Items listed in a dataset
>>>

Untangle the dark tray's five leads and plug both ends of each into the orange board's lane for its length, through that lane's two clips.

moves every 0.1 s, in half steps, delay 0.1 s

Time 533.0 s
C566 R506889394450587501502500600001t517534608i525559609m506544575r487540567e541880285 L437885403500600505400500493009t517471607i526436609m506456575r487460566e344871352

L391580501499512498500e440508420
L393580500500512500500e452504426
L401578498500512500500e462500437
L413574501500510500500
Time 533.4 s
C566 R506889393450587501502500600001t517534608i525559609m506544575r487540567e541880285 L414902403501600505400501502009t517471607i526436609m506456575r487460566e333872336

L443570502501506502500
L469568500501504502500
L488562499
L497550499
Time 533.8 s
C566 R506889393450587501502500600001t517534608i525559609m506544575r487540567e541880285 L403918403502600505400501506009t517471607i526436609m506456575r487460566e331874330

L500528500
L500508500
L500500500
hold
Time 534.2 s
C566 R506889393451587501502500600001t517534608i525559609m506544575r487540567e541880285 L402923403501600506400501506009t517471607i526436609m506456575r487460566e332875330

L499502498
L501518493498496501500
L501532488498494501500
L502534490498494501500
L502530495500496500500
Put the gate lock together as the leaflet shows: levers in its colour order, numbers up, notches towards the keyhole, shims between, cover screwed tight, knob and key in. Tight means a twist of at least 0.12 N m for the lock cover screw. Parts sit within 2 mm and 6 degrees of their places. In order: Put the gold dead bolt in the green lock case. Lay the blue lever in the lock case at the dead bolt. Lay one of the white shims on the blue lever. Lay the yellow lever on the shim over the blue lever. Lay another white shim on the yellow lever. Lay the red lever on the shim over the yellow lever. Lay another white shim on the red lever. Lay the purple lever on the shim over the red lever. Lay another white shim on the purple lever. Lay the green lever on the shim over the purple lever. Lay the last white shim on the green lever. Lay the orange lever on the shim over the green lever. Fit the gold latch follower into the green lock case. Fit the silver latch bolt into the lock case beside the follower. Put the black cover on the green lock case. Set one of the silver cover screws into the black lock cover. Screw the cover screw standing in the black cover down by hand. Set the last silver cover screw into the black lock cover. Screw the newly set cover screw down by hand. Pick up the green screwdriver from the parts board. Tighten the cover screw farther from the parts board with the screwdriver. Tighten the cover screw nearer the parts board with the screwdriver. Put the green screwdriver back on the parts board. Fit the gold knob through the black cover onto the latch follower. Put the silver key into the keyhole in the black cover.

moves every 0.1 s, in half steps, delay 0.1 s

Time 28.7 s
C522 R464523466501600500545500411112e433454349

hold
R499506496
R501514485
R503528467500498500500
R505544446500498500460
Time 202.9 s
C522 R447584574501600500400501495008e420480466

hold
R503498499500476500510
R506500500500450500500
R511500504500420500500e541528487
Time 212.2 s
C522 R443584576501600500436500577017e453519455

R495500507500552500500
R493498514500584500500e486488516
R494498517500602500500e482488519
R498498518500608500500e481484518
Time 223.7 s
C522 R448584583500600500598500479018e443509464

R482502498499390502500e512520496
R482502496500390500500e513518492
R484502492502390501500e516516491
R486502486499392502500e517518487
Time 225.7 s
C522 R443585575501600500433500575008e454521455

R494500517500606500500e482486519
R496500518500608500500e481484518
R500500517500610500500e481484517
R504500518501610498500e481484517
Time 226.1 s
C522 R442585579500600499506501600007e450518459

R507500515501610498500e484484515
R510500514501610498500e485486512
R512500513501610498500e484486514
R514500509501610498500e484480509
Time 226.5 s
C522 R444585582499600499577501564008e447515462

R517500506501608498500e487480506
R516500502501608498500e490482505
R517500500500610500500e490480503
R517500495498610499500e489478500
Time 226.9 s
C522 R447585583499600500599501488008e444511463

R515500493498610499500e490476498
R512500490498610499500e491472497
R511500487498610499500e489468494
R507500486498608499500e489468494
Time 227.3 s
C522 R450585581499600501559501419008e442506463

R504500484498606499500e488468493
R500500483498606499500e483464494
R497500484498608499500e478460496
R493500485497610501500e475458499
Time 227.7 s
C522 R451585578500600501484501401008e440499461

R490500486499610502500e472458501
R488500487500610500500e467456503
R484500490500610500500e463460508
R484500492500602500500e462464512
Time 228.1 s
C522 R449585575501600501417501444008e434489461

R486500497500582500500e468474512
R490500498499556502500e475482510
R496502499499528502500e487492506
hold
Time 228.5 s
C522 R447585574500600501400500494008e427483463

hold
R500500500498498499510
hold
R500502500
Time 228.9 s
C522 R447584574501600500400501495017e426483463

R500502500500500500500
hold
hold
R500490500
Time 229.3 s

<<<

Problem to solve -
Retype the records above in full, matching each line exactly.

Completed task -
Untangle the dark tray's five leads and plug both ends of each into the orange board's lane for its length, through that lane's two clips.

moves every 0.1 s, in half steps, delay 0.1 s

Time 533.0 s
C566 R506889394450587501502500600001t517534608i525559609m506544575r487540567e541880285 L437885403500600505400500493009t517471607i526436609m506456575r487460566e344871352

L391580501499512498500e440508420
L393580500500512500500e452504426
L401578498500512500500e462500437
L413574501500510500500
Time 533.4 s
C566 R506889393450587501502500600001t517534608i525559609m506544575r487540567e541880285 L414902403501600505400501502009t517471607i526436609m506456575r487460566e333872336

L443570502501506502500
L469568500501504502500
L488562499
L497550499
Time 533.8 s
C566 R506889393450587501502500600001t517534608i525559609m506544575r487540567e541880285 L403918403502600505400501506009t517471607i526436609m506456575r487460566e331874330

L500528500
L500508500
L500500500
hold
Time 534.2 s
C566 R506889393451587501502500600001t517534608i525559609m506544575r487540567e541880285 L402923403501600506400501506009t517471607i526436609m506456575r487460566e332875330

L499502498
L501518493498496501500
L501532488498494501500
L502534490498494501500
L502530495500496500500
Put the gate lock together as the leaflet shows: levers in its colour order, numbers up, notches towards the keyhole, shims between, cover screwed tight, knob and key in. Tight means a twist of at least 0.12 N m for the lock cover screw. Parts sit within 2 mm and 6 degrees of their places. In order: Put the gold dead bolt in the green lock case. Lay the blue lever in the lock case at the dead bolt. Lay one of the white shims on the blue lever. Lay the yellow lever on the shim over the blue lever. Lay another white shim on the yellow lever. Lay the red lever on the shim over the yellow lever. Lay another white shim on the red lever. Lay the purple lever on the shim over the red lever. Lay another white shim on the purple lever. Lay the green lever on the shim over the purple lever. Lay the last white shim on the green lever. Lay the orange lever on the shim over the green lever. Fit the gold latch follower into the green lock case. Fit the silver latch bolt into the lock case beside the follower. Put the black cover on the green lock case. Set one of the silver cover screws into the black lock cover. Screw the cover screw standing in the black cover down by hand. Set the last silver cover screw into the black lock cover. Screw the newly set cover screw down by hand. Pick up the green screwdriver from the parts board. Tighten the cover screw farther from the parts board with the screwdriver. Tighten the cover screw nearer the parts board with the screwdriver. Put the green screwdriver back on the parts board. Fit the gold knob through the black cover onto the latch follower. Put the silver key into the keyhole in the black cover.

moves every 0.1 s, in half steps, delay 0.1 s

Time 28.7 s
C522 R464523466501600500545500411112e433454349

hold
R499506496
R501514485
R503528467500498500500
R505544446500498500460
Time 202.9 s
C522 R447584574501600500400501495008e420480466

hold
R503498499500476500510
R506500500500450500500
R511500504500420500500e541528487
Time 212.2 s
C522 R443584576501600500436500577017e453519455

R495500507500552500500
R493498514500584500500e486488516
R494498517500602500500e482488519
R498498518500608500500e481484518
Time 223.7 s
C522 R448584583500600500598500479018e443509464

R482502498499390502500e512520496
R482502496500390500500e513518492
R484502492502390501500e516516491
R486502486499392502500e517518487
Time 225.7 s
C522 R443585575501600500433500575008e454521455

R494500517500606500500e482486519
R496500518500608500500e481484518
R500500517500610500500e481484517
R504500518501610498500e481484517
Time 226.1 s
C522 R442585579500600499506501600007e450518459

R507500515501610498500e484484515
R510500514501610498500e485486512
R512500513501610498500e484486514
R514500509501610498500e484480509
Time 226.5 s
C522 R444585582499600499577501564008e447515462

R517500506501608498500e487480506
R516500502501608498500e490482505
R517500500500610500500e490480503
R517500495498610499500e489478500
Time 226.9 s
C522 R447585583499600500599501488008e444511463

R515500493498610499500e490476498
R512500490498610499500e491472497
R511500487498610499500e489468494
R507500486498608499500e489468494
Time 227.3 s
C522 R450585581499600501559501419008e442506463

R504500484498606499500e488468493
R500500483498606499500e483464494
R497500484498608499500e478460496
R493500485497610501500e475458499
Time 227.7 s
C522 R451585578500600501484501401008e440499461

R490500486499610502500e472458501
R488500487500610500500e467456503
R484500490500610500500e463460508
R484500492500602500500e462464512
Time 228.1 s
C522 R449585575501600501417501444008e434489461

R486500497500582500500e468474512
R490500498499556502500e475482510
R496502499499528502500e487492506
hold
Time 228.5 s
C522 R447585574500600501400500494008e427483463

hold
R500500500498498499510
hold
R500502500
Time 228.9 s
C522 R447584574501600500400501495017e426483463

R500502500500500500500
hold
hold
R500490500
Time 229.3 s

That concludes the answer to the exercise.